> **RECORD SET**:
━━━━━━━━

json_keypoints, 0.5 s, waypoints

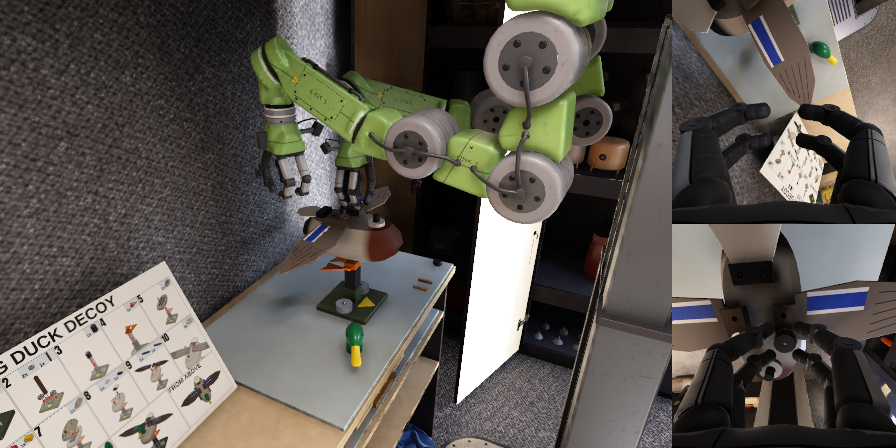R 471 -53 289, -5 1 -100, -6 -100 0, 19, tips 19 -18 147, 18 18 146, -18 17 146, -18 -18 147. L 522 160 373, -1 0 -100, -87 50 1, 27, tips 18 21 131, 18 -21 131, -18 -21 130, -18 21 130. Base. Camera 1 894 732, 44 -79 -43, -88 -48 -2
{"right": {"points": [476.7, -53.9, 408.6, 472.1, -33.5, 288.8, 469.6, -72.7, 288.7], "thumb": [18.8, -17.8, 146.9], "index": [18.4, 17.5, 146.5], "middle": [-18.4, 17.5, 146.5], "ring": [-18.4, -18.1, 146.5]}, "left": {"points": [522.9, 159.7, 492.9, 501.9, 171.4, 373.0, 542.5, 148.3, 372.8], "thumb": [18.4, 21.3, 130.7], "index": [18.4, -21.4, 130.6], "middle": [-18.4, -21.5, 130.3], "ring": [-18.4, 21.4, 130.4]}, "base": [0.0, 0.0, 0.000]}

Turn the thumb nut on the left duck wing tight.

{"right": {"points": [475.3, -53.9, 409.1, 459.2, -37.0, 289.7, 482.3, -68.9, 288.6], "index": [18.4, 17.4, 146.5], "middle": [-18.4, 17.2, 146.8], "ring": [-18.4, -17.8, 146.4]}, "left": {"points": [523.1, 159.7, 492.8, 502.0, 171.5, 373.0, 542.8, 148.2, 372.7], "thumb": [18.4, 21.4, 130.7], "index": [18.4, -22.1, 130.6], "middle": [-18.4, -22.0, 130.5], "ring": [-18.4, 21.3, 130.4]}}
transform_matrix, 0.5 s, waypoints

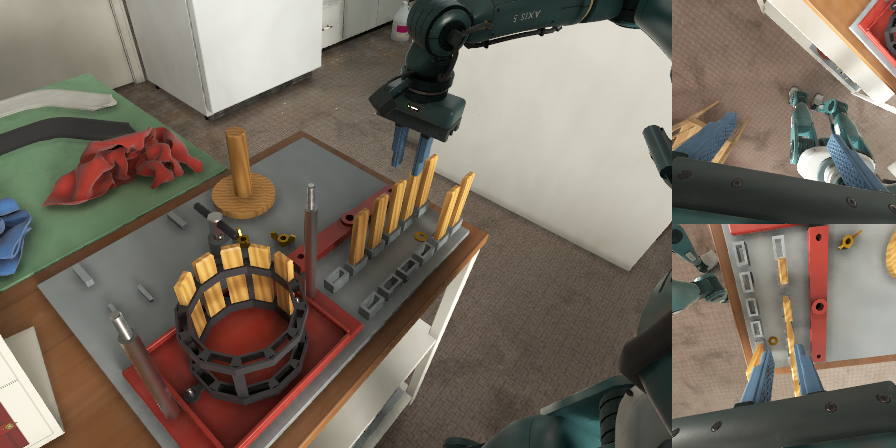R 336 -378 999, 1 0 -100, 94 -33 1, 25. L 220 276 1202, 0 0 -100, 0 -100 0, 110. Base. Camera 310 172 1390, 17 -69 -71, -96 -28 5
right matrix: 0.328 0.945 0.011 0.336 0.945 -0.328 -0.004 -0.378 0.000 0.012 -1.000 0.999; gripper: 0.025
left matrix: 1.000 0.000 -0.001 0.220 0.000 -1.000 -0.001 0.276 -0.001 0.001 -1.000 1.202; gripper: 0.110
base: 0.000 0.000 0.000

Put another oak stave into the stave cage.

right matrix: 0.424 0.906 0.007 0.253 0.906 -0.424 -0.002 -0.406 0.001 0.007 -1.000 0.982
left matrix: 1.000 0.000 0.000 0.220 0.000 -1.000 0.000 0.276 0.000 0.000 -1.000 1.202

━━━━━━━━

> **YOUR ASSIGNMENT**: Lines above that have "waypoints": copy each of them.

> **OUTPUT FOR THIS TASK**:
json_keypoints, 0.5 s, waypoints
transform_matrix, 0.5 s, waypoints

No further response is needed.